First - I've been told that hormones fluctuate throughout the day so one blood test, or even several, cannot be definitive. Some docs do saliva tests, other docs say they're worthless. Who knows?
BUT, I can attest that menopause can wreck havoc on moods. My anxiety can go through the roof due to small life circumstances. A low dose of benzodiazapines (sp? like Valium) have been prescribed but even at miniscule amounts, I become extremely lethargic and feel removed from life itself. Plus there is the addiction factor & my family history isn't great in that area. It does help with sleep - for about four hours and then I'm wide awake. Not good.

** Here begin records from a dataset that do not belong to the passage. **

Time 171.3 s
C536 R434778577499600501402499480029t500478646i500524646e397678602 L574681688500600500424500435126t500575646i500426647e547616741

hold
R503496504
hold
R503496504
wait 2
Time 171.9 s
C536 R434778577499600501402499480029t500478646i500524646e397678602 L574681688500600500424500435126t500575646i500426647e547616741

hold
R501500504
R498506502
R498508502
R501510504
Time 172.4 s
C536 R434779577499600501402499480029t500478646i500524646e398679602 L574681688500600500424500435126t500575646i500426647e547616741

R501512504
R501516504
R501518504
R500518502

My husband, bless his heart, is the pillar of understanding. I'm extremely lucky & blessed to have him in my life. Still - I have to live with me and that isn't easy. Medically, I'm finally (really!) going to see a naturopath next week. Bioidentical hormones were not my answer because of side effects (IBS becomes exacerbated, cannot wear contacts due to dry eyes, joints become very sore) so this person is my last medical hope. Hot flashes are still severe. When I die you'll know my grave site - hot coals will be tame in comparison.

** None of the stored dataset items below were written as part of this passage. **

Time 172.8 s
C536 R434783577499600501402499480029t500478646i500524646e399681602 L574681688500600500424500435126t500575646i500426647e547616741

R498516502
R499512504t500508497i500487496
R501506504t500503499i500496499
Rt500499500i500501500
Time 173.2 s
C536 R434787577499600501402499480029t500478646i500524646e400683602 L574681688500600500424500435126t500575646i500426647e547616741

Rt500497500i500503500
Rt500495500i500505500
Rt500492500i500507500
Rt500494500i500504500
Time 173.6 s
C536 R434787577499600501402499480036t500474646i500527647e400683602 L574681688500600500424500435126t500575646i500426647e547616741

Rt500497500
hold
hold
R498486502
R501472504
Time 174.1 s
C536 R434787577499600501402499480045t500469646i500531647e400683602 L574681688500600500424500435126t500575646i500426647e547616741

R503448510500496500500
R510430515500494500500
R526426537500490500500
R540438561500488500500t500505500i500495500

So, that's the bad stuff. I do believe that things happen for a reason and I think menopause is a time when we can look inside for our answers. I've been doing meditation and am preparing to again go through the Jon Kabat Zinn 8 week meditation series for anxiety. It reminds me that I may have anxiety but that doesn't define me as a person. It teaches me to watch my thoughts & realizing that they 1. affect mood profoundly and 2. are not always accurate. It helps put things into perspective. Plus, there are no side effects. The challenge is to make the time and realize that even if you can only sit still for a minute, that is better than nothing. It does get easier with time, then it gets a little harder, then easier. It's two steps forwards, one step back. But the times when I can be OK in my own skin are wonderful and definitely more frequent.

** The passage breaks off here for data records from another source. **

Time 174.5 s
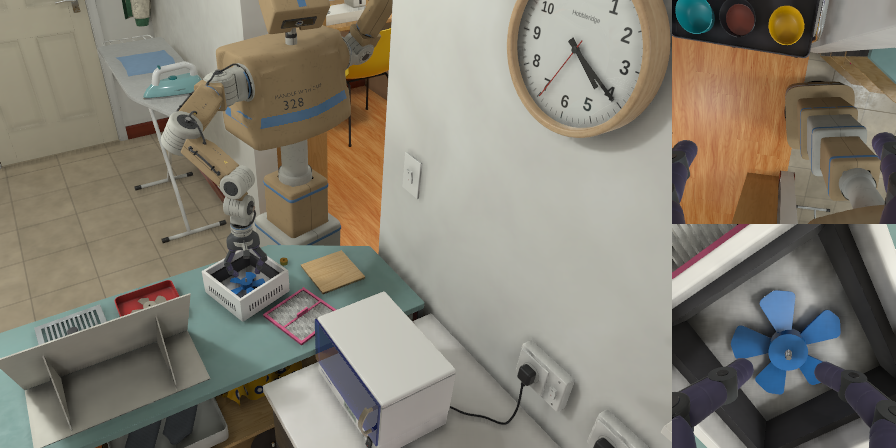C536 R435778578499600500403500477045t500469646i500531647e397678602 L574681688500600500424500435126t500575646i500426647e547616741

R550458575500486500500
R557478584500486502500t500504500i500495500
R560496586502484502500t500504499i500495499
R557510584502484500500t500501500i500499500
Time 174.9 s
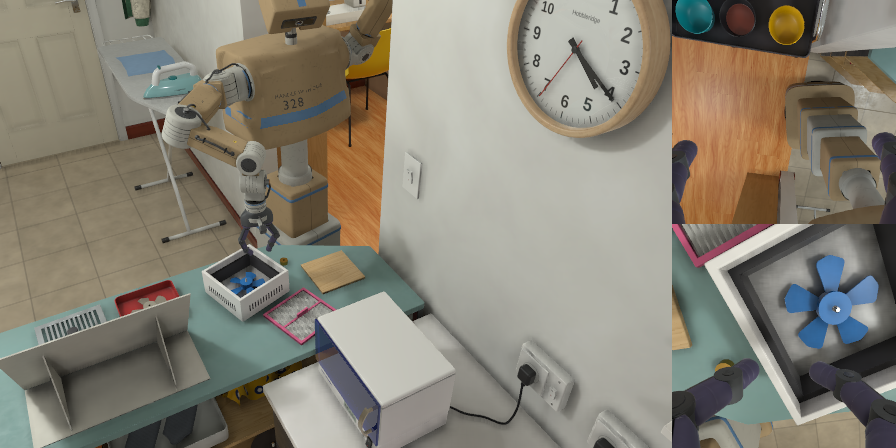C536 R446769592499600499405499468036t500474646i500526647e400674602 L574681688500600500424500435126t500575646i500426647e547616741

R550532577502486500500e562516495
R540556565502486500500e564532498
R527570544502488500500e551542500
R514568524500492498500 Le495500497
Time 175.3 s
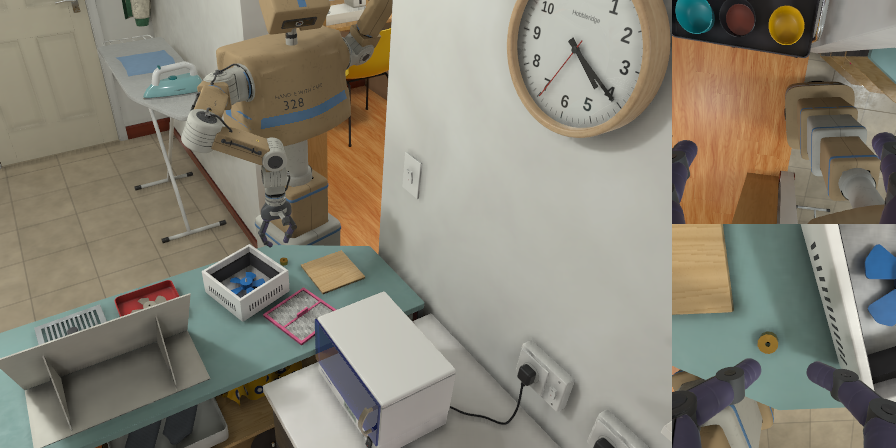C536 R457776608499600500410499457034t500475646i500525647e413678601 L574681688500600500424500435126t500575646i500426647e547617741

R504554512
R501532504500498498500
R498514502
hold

I recommend the book, Full Catastrophe Living, by Kabat-Zinn as a great starting point. He talks about being mindful in everyday life. I hadn't realized how much of my life was spent either ruminating over the past or worrying about the future. 98% of my fears never come true. In the meantime, I'm not present for the small joys in my life that add up to a peaceful existence. I'm not perfect and still have to really practice - and - it is getting better. It isn't instantaneous but real, long lasting deep changes take time.
So - maybe not the answer you're looking for but it's working for me. Maybe I'm lucky that I cannot take most medications because I'm forced to do this work. Who knows?